Мохан попытался подняться, чтобы пойти к Яну, но твердая рука вжала его голову в подушку.
– Лежать.
– Раджа… ничего не сделает… своему внуку… – произнес Мохан, и каждое слово проходило по его горлу, как острый камень.
– Успокойтесь, Ваше Высочество, – ответил все тот же решительный и одновременно мягкий голос. – Вы оба в безопасности.
Мохан хотел кивнуть, но сознание его угасло, и он снова оказался в царстве теней, где на этот раз встретил Кришну. Мохан хотел потребовать у него ответа, почему умерли Эмили и Ситара, но Кришна только посмотрел ему в глаза, а потом повернулся и, ни разу не обернувшись, пошел прочь. Мохан стоял, не в силах сдвинуться с места, словно он, как дерево, врос в землю. Внутри у него все кричало, проклинало, вопило, но боги безмолвствовали: и Кришна, и Вишну, и Шива.
Потом Мохан снова оказался в пустыне. Солнце палило так, что кусты боярышника на скалах превратились в пылающие костры. Откуда-то сверху раздался шум, и Мохан увидел спускающегося на землю орла. Вскоре он обнаружил себя в обнимку с Яном у него на спине, и они поднялись в воздух. Прохладный ветерок тотчас высушил слезы Мохана и, точно нежным прикосновением руки, закрыл ему веки.

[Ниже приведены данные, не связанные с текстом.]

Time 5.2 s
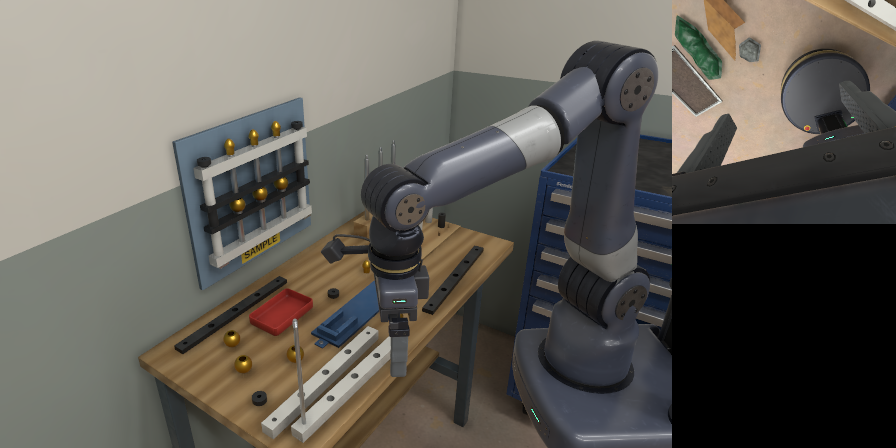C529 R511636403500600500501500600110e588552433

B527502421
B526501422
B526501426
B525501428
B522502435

Мохан моргнул. Откуда-то издалека до него донесся странный монотонный шум. Его лицо расплылось в улыбке, лишь только он понял, что это такое. Дождь. Мохан рывком поднял голову и тут же опустил ее, ощутив сильную боль. Муссон. Стало быть, с тех пор, как они покинули Дели, прошло несколько месяцев. Мохан еще раз повернул голову, пытаясь определить, где он находится, но перед глазами стоял туман. Сощурив глаза, принц увидел очертания глиняных мисок на столике возле его постели. Затем в поле его зрения появился седобородый старик, который пальцами разомкнул ему веки и заглянул в глаза, а потом как будто пощупал на запястье пульс.
– Амджад Дас…
Мохан сам удивился, что вспомнил его имя. Но тут же едва ли не с большим изумлением понял, что речь больше не причиняет ему боли.
– Он самый, Ваше Высочество, – подтвердил врач. – Я вижу, ваша память не пострадала.
– Мальчик…
– Спит, слава Кришне. Шрамы останутся, но он выздоровеет.
На некоторое время врач замолчал, словно собирался еще что-то сказать, но вскоре как ни в чем не бывало занялся расставленными на столике препаратами.
Мохан откинул легкое одеяло.
– Лежите! – сердито окликнул его Амджад Дас. – Вам нельзя вставать!
Но принц уже убедился в правоте этих слов. Каждая косточка его тела болела. Мускулы и сухожилия были вялыми, как вареная капуста.
– Я должен, – выдавил Мохан сквозь зубы. Потом принял сидячее положение и перебросил ноги через край кровати.
Врач стукнул глиняной миской о стол.
– При всем моем уважении, Ваше Высочество, все вы, Чанды, сделаны из одного теста.
Мохан Тайид ответил на это замечание усталой улыбкой.